While Westminster is fixated on the EU, Scotland is moving ever closer to independence.

While the Tories have been warring over whether to hold a national vote on EU membership, Alex Salmond has been quietly devising his strategy for a different referendum. As the SNP leader confirmed at his party's conference last weekend, the ballot paper will contain two questions. The first will be a straight yes/no question on Scottish independence, the second will be on full fiscal autonomy or "devolution max" (devo max).

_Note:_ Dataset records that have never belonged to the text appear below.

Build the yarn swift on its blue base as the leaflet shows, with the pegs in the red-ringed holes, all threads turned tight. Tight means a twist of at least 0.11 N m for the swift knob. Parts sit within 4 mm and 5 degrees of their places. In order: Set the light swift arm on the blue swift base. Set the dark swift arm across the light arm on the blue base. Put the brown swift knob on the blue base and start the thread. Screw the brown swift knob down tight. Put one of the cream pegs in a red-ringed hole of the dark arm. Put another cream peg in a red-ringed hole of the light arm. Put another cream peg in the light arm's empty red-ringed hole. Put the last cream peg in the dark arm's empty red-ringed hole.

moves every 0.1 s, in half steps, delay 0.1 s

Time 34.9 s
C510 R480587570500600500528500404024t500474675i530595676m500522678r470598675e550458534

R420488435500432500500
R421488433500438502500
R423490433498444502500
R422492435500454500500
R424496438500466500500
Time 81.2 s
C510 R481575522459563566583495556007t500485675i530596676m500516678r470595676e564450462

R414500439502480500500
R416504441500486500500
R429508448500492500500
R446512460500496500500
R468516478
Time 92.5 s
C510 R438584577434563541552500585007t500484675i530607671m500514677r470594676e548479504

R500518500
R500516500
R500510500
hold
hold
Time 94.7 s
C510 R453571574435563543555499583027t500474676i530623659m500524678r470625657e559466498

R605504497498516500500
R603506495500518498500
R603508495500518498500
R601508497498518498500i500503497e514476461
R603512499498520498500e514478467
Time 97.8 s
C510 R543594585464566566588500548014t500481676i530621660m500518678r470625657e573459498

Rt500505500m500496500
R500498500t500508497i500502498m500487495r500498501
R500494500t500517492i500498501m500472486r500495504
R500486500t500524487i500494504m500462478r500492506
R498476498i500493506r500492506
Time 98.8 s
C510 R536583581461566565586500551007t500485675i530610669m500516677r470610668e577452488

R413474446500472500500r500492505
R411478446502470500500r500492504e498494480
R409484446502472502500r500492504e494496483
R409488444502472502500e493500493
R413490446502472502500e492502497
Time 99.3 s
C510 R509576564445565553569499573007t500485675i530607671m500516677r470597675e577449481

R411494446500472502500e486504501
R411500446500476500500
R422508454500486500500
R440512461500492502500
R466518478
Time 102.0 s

Aware that he may not be able to win a majority for independence, Salmond is attempting to ensure that the SNP ends up with a consolation prize. But no one should underestimate how radical a step fiscal autonomy would be. Scotland would win complete control over spending, borrowing and taxation, leaving Westminster in charge of foreign affairs and defence. In an ingenious move, Salmond is attempting to turn the SNP into the party of independence and the party of devolution. The distance between the two is smaller than some imagine. An independent Scotland would retain the Queen as its head of state, British military bases (although the Trident subs would go) and the pound until, in Salmond's words, "it was in Scotland's economic advantage to join the euro" (in other words, indefinitely).

However, there is every reason to believe that Scotland will vote for full independence in the second half of the five-year Holyrood parliament. The SNP has already amassed a £1m campaign war chest and the polls are moving its way. A ComRes survey published on 15 October showed that 49 per cent of Scots now favour independence, with just 37 per cent opposed. Scottish Lib Dem leader Willie Rennie posed the question: "What if devo max got 99 per cent 'yes' and one per cent 'no' in the vote while the independence option got 51 per cent 'yes' and 49 per cent 'no'?" But Salmond has already confirmed that a slim majority for independence will trump a large majority for devo max. A brilliant politician and strategist, he will wait until discontent with the Westminster coalition is at its height before calling a referendum.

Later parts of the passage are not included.